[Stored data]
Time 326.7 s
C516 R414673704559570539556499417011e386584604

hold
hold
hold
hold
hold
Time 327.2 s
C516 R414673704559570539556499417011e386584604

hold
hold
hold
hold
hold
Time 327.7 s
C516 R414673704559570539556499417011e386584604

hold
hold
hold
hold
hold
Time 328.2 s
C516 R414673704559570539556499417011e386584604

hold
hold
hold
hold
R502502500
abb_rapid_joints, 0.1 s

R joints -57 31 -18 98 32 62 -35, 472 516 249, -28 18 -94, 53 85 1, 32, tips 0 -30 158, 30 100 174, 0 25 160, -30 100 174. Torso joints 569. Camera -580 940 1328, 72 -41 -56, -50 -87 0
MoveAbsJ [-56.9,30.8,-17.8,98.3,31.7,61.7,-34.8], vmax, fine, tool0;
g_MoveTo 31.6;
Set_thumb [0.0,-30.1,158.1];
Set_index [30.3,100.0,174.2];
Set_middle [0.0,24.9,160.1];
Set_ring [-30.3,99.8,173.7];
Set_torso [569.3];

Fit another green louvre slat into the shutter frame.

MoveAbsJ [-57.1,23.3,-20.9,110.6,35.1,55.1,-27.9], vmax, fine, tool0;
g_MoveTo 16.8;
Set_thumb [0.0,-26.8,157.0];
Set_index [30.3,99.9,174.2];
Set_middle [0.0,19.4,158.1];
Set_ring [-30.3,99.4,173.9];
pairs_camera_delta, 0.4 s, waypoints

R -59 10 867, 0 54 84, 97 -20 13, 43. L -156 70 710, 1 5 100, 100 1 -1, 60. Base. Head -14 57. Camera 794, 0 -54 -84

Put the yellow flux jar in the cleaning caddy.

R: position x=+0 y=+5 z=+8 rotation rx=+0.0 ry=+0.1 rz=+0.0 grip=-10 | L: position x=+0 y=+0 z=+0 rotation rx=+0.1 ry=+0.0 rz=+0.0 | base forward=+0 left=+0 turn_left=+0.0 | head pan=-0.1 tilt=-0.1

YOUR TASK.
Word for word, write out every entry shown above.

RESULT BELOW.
Time 326.7 s
C516 R414673704559570539556499417011e386584604

hold
hold
hold
hold
hold
Time 327.2 s
C516 R414673704559570539556499417011e386584604

hold
hold
hold
hold
hold
Time 327.7 s
C516 R414673704559570539556499417011e386584604

hold
hold
hold
hold
hold
Time 328.2 s
C516 R414673704559570539556499417011e386584604

hold
hold
hold
hold
R502502500
abb_rapid_joints, 0.1 s

R joints -57 31 -18 98 32 62 -35, 472 516 249, -28 18 -94, 53 85 1, 32, tips 0 -30 158, 30 100 174, 0 25 160, -30 100 174. Torso joints 569. Camera -580 940 1328, 72 -41 -56, -50 -87 0
MoveAbsJ [-56.9,30.8,-17.8,98.3,31.7,61.7,-34.8], vmax, fine, tool0;
g_MoveTo 31.6;
Set_thumb [0.0,-30.1,158.1];
Set_index [30.3,100.0,174.2];
Set_middle [0.0,24.9,160.1];
Set_ring [-30.3,99.8,173.7];
Set_torso [569.3];

Fit another green louvre slat into the shutter frame.

MoveAbsJ [-57.1,23.3,-20.9,110.6,35.1,55.1,-27.9], vmax, fine, tool0;
g_MoveTo 16.8;
Set_thumb [0.0,-26.8,157.0];
Set_index [30.3,99.9,174.2];
Set_middle [0.0,19.4,158.1];
Set_ring [-30.3,99.4,173.9];
pairs_camera_delta, 0.4 s, waypoints

R -59 10 867, 0 54 84, 97 -20 13, 43. L -156 70 710, 1 5 100, 100 1 -1, 60. Base. Head -14 57. Camera 794, 0 -54 -84

Put the yellow flux jar in the cleaning caddy.

R: position x=+0 y=+5 z=+8 rotation rx=+0.0 ry=+0.1 rz=+0.0 grip=-10 | L: position x=+0 y=+0 z=+0 rotation rx=+0.1 ry=+0.0 rz=+0.0 | base forward=+0 left=+0 turn_left=+0.0 | head pan=-0.1 tilt=-0.1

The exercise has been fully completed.